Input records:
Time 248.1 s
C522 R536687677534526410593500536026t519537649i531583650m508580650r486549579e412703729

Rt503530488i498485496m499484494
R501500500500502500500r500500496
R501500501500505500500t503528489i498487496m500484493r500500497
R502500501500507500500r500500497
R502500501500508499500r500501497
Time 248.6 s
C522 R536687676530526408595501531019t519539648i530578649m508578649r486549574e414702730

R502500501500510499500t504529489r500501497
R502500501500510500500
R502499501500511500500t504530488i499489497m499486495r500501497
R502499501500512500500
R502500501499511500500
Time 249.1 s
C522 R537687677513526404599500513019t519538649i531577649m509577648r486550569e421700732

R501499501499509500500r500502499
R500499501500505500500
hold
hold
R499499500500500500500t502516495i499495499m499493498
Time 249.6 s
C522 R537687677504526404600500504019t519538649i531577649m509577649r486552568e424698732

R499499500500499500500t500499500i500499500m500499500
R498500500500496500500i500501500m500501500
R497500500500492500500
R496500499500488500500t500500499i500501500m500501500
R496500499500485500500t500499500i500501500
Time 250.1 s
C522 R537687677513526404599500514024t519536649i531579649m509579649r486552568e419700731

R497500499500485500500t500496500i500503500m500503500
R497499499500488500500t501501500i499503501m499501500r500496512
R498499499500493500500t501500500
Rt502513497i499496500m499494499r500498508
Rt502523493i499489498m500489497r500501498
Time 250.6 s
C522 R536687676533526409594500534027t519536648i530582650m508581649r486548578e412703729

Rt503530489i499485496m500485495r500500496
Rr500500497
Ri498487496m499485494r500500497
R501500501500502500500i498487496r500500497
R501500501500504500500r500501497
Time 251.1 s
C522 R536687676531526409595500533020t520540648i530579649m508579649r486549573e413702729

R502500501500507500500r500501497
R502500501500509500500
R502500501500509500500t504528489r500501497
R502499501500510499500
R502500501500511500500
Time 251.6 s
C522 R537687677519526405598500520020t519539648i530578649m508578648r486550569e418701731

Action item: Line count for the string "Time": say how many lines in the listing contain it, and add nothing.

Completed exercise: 8